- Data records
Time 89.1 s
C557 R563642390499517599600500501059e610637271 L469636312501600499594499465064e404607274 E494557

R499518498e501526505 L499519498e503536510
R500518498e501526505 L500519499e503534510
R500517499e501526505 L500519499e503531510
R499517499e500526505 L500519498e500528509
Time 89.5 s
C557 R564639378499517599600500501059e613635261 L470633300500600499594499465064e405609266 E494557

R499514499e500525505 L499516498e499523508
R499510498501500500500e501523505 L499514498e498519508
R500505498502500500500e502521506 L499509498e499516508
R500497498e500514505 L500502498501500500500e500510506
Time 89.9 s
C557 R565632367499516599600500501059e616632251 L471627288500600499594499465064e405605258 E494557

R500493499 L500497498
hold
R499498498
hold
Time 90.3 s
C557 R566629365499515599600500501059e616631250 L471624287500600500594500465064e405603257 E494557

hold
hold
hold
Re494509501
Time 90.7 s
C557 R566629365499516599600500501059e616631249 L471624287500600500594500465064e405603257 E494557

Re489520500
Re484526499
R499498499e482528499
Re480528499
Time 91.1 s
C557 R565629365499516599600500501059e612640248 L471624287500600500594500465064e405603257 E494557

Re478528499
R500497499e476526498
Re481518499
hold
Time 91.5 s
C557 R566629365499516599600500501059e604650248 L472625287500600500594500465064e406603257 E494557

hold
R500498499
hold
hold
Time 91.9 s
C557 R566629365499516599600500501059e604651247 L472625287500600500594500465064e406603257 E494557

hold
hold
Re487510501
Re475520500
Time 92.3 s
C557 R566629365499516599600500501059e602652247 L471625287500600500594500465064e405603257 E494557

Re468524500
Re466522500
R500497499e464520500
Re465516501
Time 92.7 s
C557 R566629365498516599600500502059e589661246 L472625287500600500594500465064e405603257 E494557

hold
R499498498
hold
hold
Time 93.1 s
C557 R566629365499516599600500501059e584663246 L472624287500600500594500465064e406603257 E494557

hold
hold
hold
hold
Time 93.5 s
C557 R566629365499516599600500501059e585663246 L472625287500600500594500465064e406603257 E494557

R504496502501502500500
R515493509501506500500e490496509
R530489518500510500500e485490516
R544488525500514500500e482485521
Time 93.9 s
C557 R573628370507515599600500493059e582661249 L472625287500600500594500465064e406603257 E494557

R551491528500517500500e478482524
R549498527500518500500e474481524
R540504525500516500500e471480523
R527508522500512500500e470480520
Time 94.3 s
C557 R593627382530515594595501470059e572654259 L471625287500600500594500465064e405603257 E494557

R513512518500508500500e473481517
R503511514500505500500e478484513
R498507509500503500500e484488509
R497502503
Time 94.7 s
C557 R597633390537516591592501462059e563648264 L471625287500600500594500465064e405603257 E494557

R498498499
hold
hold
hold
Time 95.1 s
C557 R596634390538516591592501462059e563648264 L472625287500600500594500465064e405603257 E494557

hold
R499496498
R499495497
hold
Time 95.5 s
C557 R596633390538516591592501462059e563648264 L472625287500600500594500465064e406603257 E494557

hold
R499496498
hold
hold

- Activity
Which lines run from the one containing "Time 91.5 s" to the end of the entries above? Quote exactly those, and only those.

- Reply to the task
Time 91.5 s
C557 R566629365499516599600500501059e604650248 L472625287500600500594500465064e406603257 E494557

hold
R500498499
hold
hold
Time 91.9 s
C557 R566629365499516599600500501059e604651247 L472625287500600500594500465064e406603257 E494557

hold
hold
Re487510501
Re475520500
Time 92.3 s
C557 R566629365499516599600500501059e602652247 L471625287500600500594500465064e405603257 E494557

Re468524500
Re466522500
R500497499e464520500
Re465516501
Time 92.7 s
C557 R566629365498516599600500502059e589661246 L472625287500600500594500465064e405603257 E494557

hold
R499498498
hold
hold
Time 93.1 s
C557 R566629365499516599600500501059e584663246 L472624287500600500594500465064e406603257 E494557

hold
hold
hold
hold
Time 93.5 s
C557 R566629365499516599600500501059e585663246 L472625287500600500594500465064e406603257 E494557

R504496502501502500500
R515493509501506500500e490496509
R530489518500510500500e485490516
R544488525500514500500e482485521
Time 93.9 s
C557 R573628370507515599600500493059e582661249 L472625287500600500594500465064e406603257 E494557

R551491528500517500500e478482524
R549498527500518500500e474481524
R540504525500516500500e471480523
R527508522500512500500e470480520
Time 94.3 s
C557 R593627382530515594595501470059e572654259 L471625287500600500594500465064e405603257 E494557

R513512518500508500500e473481517
R503511514500505500500e478484513
R498507509500503500500e484488509
R497502503
Time 94.7 s
C557 R597633390537516591592501462059e563648264 L471625287500600500594500465064e405603257 E494557

R498498499
hold
hold
hold
Time 95.1 s
C557 R596634390538516591592501462059e563648264 L472625287500600500594500465064e405603257 E494557

hold
R499496498
R499495497
hold
Time 95.5 s
C557 R596633390538516591592501462059e563648264 L472625287500600500594500465064e406603257 E494557

hold
R499496498
hold
hold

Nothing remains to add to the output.